Clients hit http://localhost:8080/v1/chat/completions with "model": "gpt-4o-proxy" and the request lands on OpenAI's API.

Anthropic passthrough

name: claude-sonnet-proxy
backend: cloud-proxy

proxy:
  mode: passthrough
  provider: anthropic
  upstream_url: https://api.anthropic.com/v1/messages
  api_key_env: ANTHROPIC_API_KEY
  upstream_model: claude-3-5-sonnet-20241022
  request_timeout_seconds: 300

pii:
  enabled: true
  # Block — not just mask — leaked credentials before they reach the upstream.
  patterns:
    - id: api_key_prefix
      action: block

Anthropic clients hit http://localhost:8080/v1/messages with "model": "claude-sonnet-proxy".

Other OpenAI-compatible providers

Most third-party providers (Together, Groq, DeepInfra, OpenRouter, …) speak the OpenAI chat-completions wire format. Use provider: openai with the provider's URL and API key:

name: llama-3-70b-via-together
backend: cloud-proxy

proxy:
  mode: passthrough
  provider: openai
  upstream_url: https://api.together.xyz/v1/chat/completions
  api_key_env: TOGETHER_API_KEY
  upstream_model: meta-llama/Llama-3-70b-chat-hf

Translate mode

In translate mode the cloud-proxy backend converts LocalAI's internal proto to the provider's wire format. This lets a client speak one shape (e.g. OpenAI Chat Completions) against an upstream that expects another (e.g. Anthropic Messages).

name: claude-via-openai-clients
backend: cloud-proxy

proxy:
  mode: translate
  provider: anthropic
  upstream_url: https://api.anthropic.com/v1/messages
  api_key_env: ANTHROPIC_API_KEY
  upstream_model: claude-3-5-sonnet-20241022

Translate mode currently routes only pure-text completions — tool calls, image blocks, and per-request usage tokens are dropped through the internal Predict() signature. Use passthrough mode when your clients need the upstream's full feature set.

Loading secrets from a file

api_key_file is an alternative to api_key_env when your secret manager mounts keys as files (e.g. Kubernetes secrets, Docker secrets, Vault Agent):

proxy:
  api_key_file: /run/secrets/openai_api_key

The file is read at backend load time and trimmed of surrounding whitespace. api_key_env and api_key_file are mutually exclusive.

Combining with the intelligent router

A router model can spread traffic across local and cloud candidates. The score classifier reads the policy descriptions and routes per request:

name: smart-router
router:
  classifier: score
  classifier_model: arch-router-1.5b
  fallback: qwen-3-7b-local
  activation_threshold: 0.40
  policies:
    - label: casual
      description: small talk, greetings, short answers
    - label: code
      description: writing or debugging code in any programming language
    - label: heavy-reasoning
      description: long-form analysis, complex math, multi-step reasoning
  candidates:
    - model: qwen-3-7b-local
      labels: [casual]
    - model: gpt-4o-proxy
      labels: [casual, code]
    - model: claude-sonnet-proxy
      labels: [casual, code, heavy-reasoning]

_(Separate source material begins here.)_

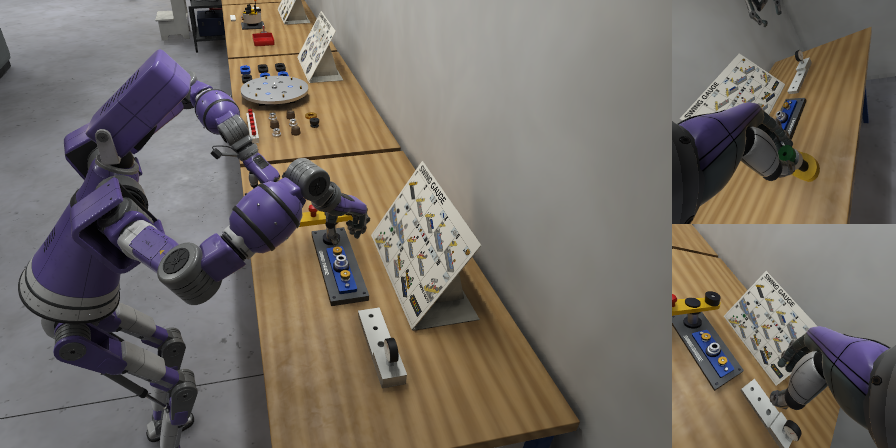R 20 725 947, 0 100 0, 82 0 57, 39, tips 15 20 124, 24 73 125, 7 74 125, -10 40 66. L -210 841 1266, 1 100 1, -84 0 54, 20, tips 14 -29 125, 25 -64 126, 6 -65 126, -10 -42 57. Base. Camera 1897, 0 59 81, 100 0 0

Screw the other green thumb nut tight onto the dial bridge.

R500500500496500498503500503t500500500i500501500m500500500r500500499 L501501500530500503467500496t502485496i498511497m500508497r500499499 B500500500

The router rewrites input.Model to the chosen candidate; per-model PII, ACLs, and the cloud-proxy fork all run against the resolved target.

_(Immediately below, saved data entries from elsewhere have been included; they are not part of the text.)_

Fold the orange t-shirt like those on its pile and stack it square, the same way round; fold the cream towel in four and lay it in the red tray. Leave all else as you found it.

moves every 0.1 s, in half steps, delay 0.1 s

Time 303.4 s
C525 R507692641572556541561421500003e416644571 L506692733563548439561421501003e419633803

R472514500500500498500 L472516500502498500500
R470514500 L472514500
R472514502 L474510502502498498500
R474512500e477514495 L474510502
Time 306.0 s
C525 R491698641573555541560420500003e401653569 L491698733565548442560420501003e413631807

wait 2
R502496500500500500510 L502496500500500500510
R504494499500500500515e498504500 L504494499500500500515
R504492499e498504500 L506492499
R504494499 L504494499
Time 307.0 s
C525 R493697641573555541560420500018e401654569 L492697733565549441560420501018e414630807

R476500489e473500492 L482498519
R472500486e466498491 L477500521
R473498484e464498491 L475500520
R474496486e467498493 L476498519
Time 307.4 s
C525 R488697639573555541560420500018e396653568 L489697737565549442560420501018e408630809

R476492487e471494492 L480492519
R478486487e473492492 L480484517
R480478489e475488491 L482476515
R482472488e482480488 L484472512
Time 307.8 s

See [Middleware: PII filtering and intelligent routing]({{< relref "middleware.md" >}}) for the full router and PII-filter reference.

Limitations

  • Passthrough does no wire-shape translation. Use mode: translate (with the constraints documented above) or send requests that match the upstream's format.
  • No output-side PII for non-streaming responses. Streaming responses are filtered in flight; buffered responses pass through verbatim. Request-side PII covers both.
  • No retry or backoff. Transient upstream failures bubble up to the client as 502 Bad Gateway.
  • No request shape validation. If the upstream rejects the body, its error envelope is forwarded to the client unchanged.

Operational notes

  • Cloud-proxy backends load like any other gRPC backend — they consume one process per loaded model and appear in the backend management view, but they hold no GPU memory.
  • Usage stats and the trace log capture cloud-proxy requests like any other request. Token counts come from the upstream's usage field when present.
  • Set request_timeout_seconds defensively — a hung upstream otherwise ties up an HTTP handler until the client disconnects.